MONTE C. RICHARDSON, Magistrate Judge.

This cause is before the Court on Plaintiff's appeal of an administrative decision denying her application for Disability Insurance Benefits. Plaintiff filed an application for Disability and Disability Insurance Benefits in May of 2007, alleging disability beginning September 15, 2005 (Tr. 97-115). The Social Security Administration denied Plaintiff's application initially on July 13, 2007, upon reconsideration on November 21, 2007, and again on April 6, 2009 after a hearing before an Administrative Law Judge ("ALJ") (Tr. 11-22, 59-63). After the Appeals Council denied Plaintiff's request for review (Tr. 1-3), Plaintiff appealed to this Court and the case was remanded on August 30, 2010 (Tr. 361-75). An additional hearing was held on November 5, 2010 (Tr. 322-60), and the ALJ issued a decision denying Plaintiff's application on February 16, 2011 (Tr. 307-17). The Appeals Council denied Plaintiff's request for review on April 11, 2013 (Tr. 295-98).

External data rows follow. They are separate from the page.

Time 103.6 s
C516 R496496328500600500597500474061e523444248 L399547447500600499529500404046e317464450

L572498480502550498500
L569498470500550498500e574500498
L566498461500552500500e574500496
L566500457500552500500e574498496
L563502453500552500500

Plaintiff is appealing the Commissioner's decision that she was not disabled from September 15, 2005 through December 31, 2010, the date last insured. Plaintiff has exhausted her available administrative remedies and this case is properly before the Court. The Court has reviewed the record, the briefs and the applicable law. For the reasons set forth herein, the Commissioner's decision is AFFIRMED.

I. Standard of Review

The scope of this Court's review is limited to determining whether the ALJ applied the correct legal standards, McRoberts v. Bowen, 841 F.2d 1077, 1080 (11th Cir. 1988), and whether the findings are supported by substantial evidence, Richardson v. Perales, 402 U.S. 389, 390 (1971). The Commissioner's findings of fact are conclusive if supported by substantial evidence. 42 U.S.C. § 405(g). Substantial evidence must do more than create a mere suspicion of the existence of a fact, and must include relevant evidence that a reasonable person would accept as adequate to support the conclusion. Foote v. Chater, 67 F.3d 1553, 1560 (11th Cir. 1995) (citing Walden v. Schweiker, 672 F.2d 835, 838 (11th Cir. 1982) and Richardson, 402 U.S. at 401). Substantial evidence is defined as "more than a scintilla of evidence." Lewis v. Callahan, 125 F.3d 1436, 1439 (11th Cir. 1997).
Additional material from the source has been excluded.